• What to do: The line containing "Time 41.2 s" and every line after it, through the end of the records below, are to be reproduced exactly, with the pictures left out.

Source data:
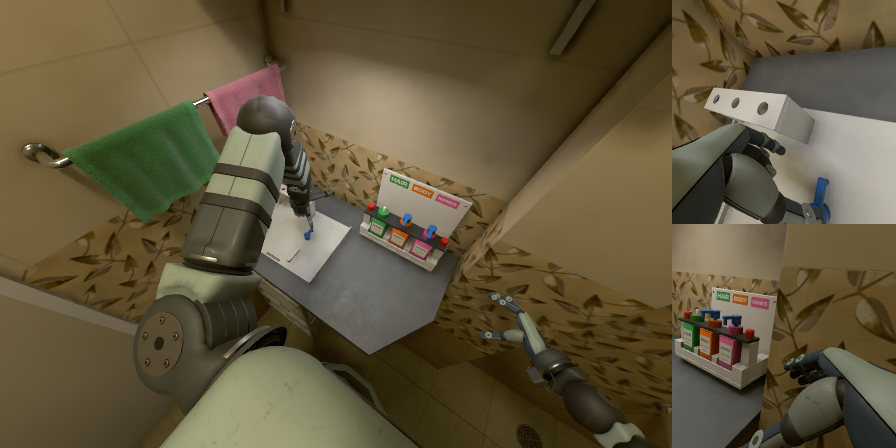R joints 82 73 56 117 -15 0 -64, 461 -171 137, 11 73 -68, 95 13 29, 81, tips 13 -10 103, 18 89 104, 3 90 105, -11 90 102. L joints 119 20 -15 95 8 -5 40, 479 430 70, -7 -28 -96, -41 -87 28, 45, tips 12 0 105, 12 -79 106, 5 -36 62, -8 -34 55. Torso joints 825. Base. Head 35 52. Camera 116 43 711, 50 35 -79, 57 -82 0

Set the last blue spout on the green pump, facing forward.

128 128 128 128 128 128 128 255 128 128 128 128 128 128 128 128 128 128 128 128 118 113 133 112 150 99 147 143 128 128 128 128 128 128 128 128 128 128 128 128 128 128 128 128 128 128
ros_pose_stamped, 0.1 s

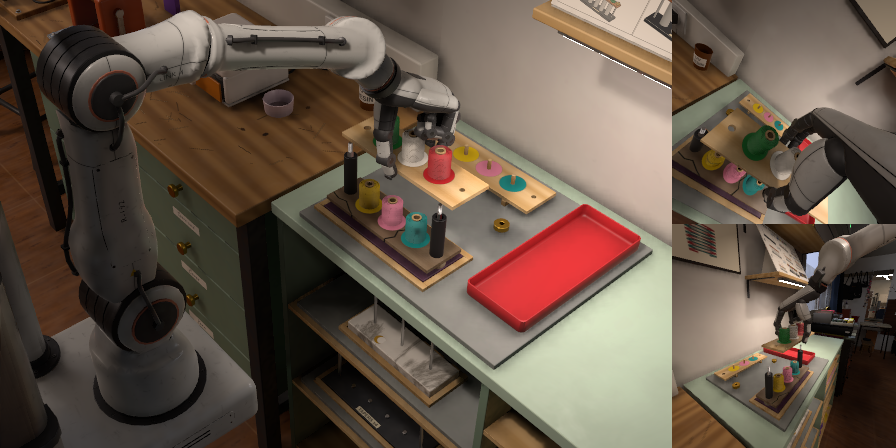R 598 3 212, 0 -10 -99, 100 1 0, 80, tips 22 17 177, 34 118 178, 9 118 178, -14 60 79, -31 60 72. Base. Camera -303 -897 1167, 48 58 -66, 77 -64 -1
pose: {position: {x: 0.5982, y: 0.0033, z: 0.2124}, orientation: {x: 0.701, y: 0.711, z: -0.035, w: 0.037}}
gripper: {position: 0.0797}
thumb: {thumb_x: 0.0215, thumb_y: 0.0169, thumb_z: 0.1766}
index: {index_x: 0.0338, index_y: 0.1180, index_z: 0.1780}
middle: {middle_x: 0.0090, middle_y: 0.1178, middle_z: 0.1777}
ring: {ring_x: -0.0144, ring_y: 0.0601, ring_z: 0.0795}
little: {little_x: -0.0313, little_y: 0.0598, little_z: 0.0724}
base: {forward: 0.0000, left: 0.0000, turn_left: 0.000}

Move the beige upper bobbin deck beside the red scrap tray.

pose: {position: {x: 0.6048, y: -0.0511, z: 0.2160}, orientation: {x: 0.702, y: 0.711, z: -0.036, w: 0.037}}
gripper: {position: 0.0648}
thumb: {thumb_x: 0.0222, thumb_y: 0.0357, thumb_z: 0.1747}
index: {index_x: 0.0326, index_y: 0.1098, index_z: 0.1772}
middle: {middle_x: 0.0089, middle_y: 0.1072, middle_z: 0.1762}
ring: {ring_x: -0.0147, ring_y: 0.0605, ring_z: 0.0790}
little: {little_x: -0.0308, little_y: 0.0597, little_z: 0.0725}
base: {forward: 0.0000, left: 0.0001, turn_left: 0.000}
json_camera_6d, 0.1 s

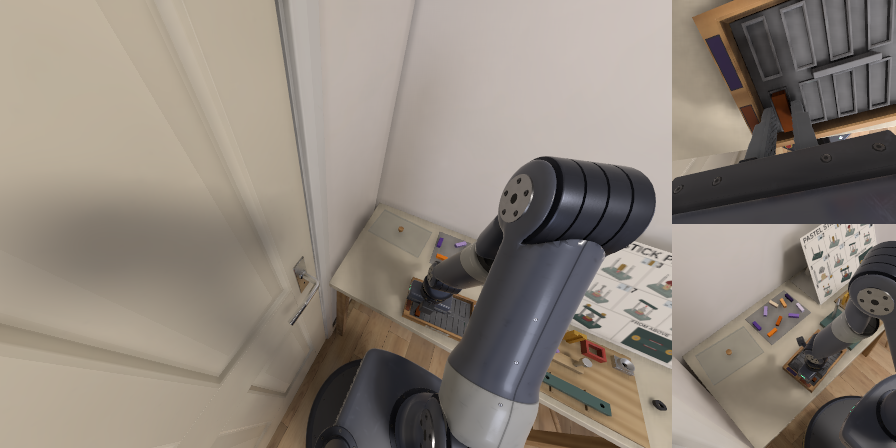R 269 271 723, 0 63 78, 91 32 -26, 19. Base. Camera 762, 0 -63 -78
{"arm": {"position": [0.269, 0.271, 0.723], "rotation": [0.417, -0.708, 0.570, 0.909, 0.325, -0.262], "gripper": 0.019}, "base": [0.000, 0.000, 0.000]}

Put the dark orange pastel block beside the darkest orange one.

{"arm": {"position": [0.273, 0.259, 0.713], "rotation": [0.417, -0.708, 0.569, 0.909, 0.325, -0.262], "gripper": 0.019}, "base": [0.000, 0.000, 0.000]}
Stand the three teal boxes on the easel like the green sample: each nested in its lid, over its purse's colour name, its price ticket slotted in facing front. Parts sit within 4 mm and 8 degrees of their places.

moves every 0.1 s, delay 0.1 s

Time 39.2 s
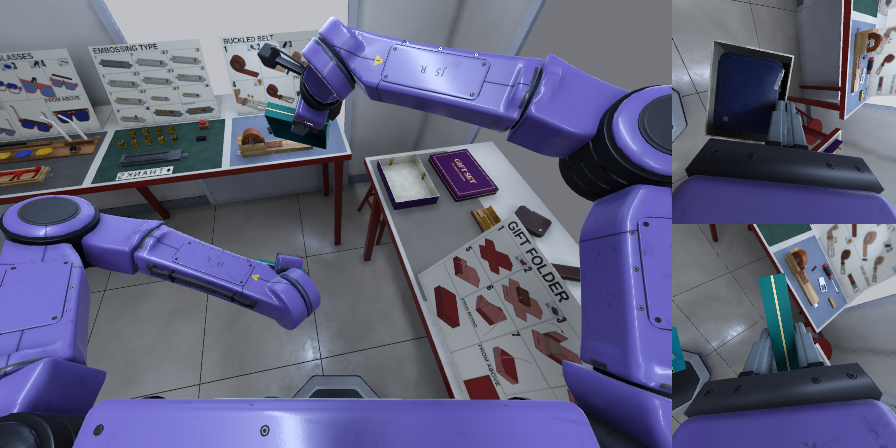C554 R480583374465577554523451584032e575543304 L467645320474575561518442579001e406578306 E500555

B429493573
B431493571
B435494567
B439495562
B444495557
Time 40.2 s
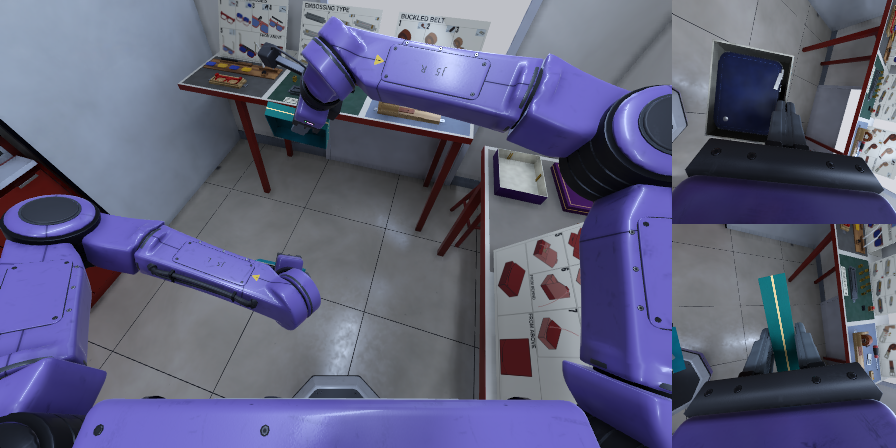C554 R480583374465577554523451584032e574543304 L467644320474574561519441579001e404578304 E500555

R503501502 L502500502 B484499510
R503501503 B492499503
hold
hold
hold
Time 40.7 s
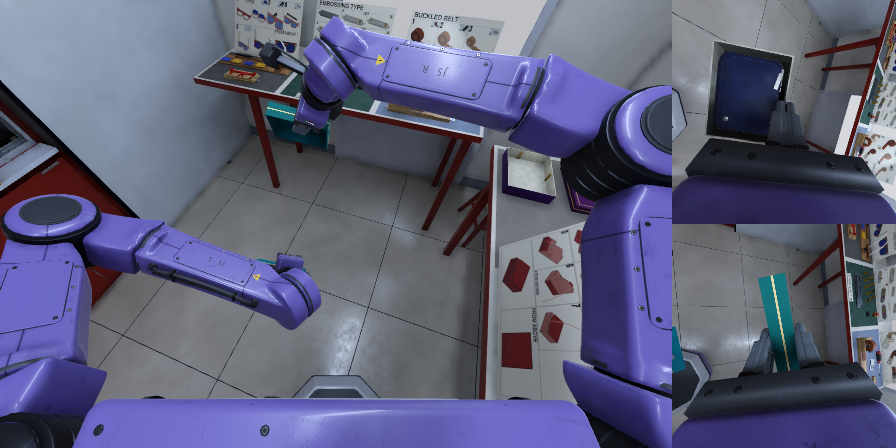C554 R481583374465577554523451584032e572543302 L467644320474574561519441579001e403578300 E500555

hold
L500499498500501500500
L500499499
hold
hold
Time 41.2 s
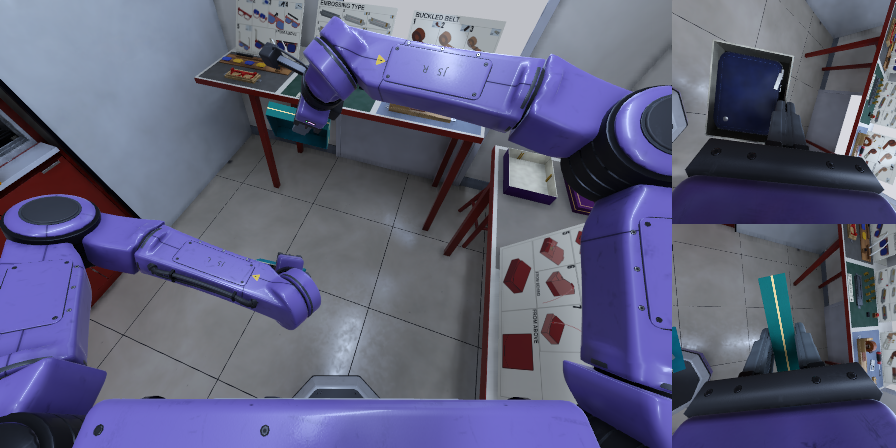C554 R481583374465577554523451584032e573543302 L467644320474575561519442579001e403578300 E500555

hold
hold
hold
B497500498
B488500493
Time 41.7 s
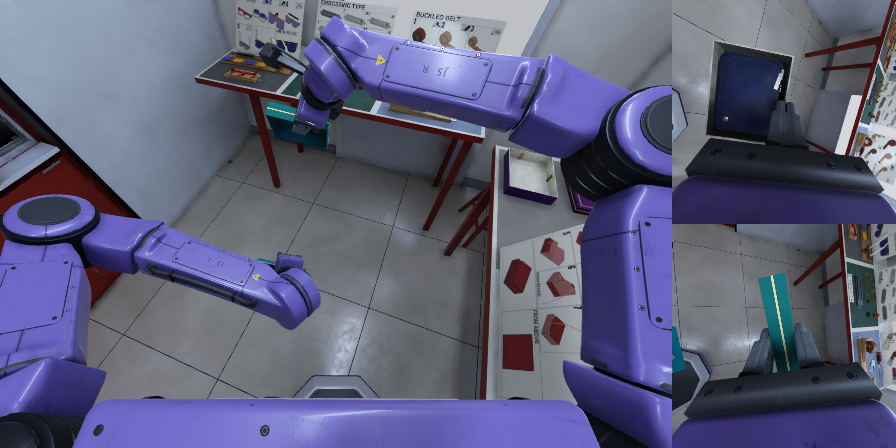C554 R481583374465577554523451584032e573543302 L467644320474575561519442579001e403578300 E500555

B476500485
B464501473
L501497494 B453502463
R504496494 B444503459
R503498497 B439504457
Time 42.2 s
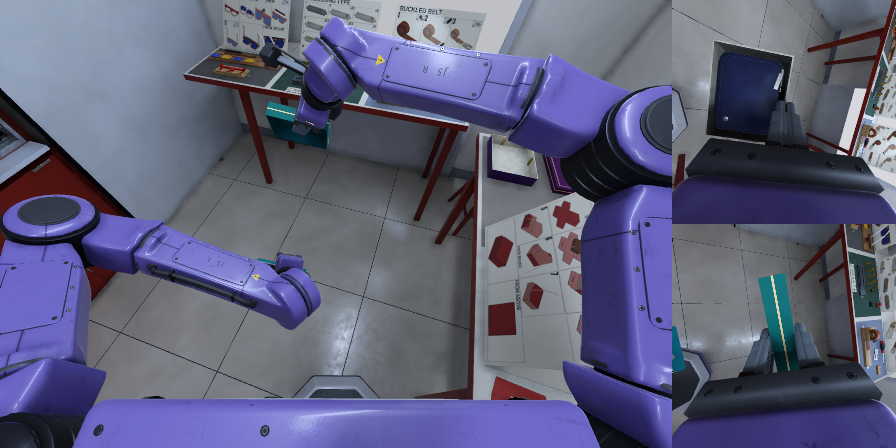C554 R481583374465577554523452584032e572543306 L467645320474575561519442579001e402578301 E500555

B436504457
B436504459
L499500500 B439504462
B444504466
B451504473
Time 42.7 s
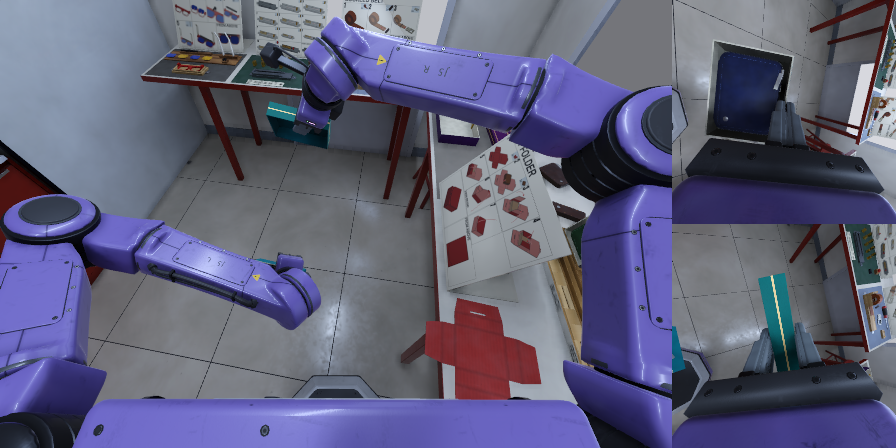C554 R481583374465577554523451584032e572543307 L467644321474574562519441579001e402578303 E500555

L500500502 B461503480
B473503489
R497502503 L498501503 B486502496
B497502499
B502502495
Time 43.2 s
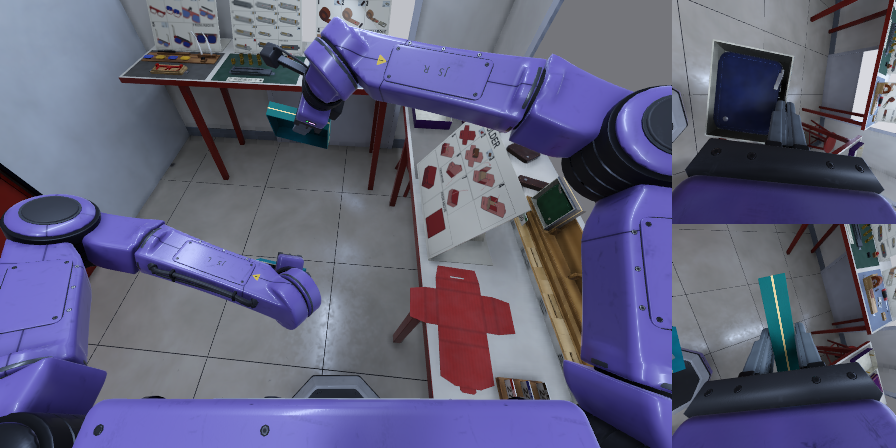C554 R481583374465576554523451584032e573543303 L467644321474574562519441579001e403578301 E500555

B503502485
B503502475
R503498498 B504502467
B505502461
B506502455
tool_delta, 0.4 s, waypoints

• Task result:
Time 41.2 s
C554 R481583374465577554523451584032e573543302 L467644320474575561519442579001e403578300 E500555

hold
hold
hold
B497500498
B488500493
Time 41.7 s
C554 R481583374465577554523451584032e573543302 L467644320474575561519442579001e403578300 E500555

B476500485
B464501473
L501497494 B453502463
R504496494 B444503459
R503498497 B439504457
Time 42.2 s
C554 R481583374465577554523452584032e572543306 L467645320474575561519442579001e402578301 E500555

B436504457
B436504459
L499500500 B439504462
B444504466
B451504473
Time 42.7 s
C554 R481583374465577554523451584032e572543307 L467644321474574562519441579001e402578303 E500555

L500500502 B461503480
B473503489
R497502503 L498501503 B486502496
B497502499
B502502495
Time 43.2 s
C554 R481583374465576554523451584032e573543303 L467644321474574562519441579001e403578301 E500555

B503502485
B503502475
R503498498 B504502467
B505502461
B506502455
tool_delta, 0.4 s, waypoints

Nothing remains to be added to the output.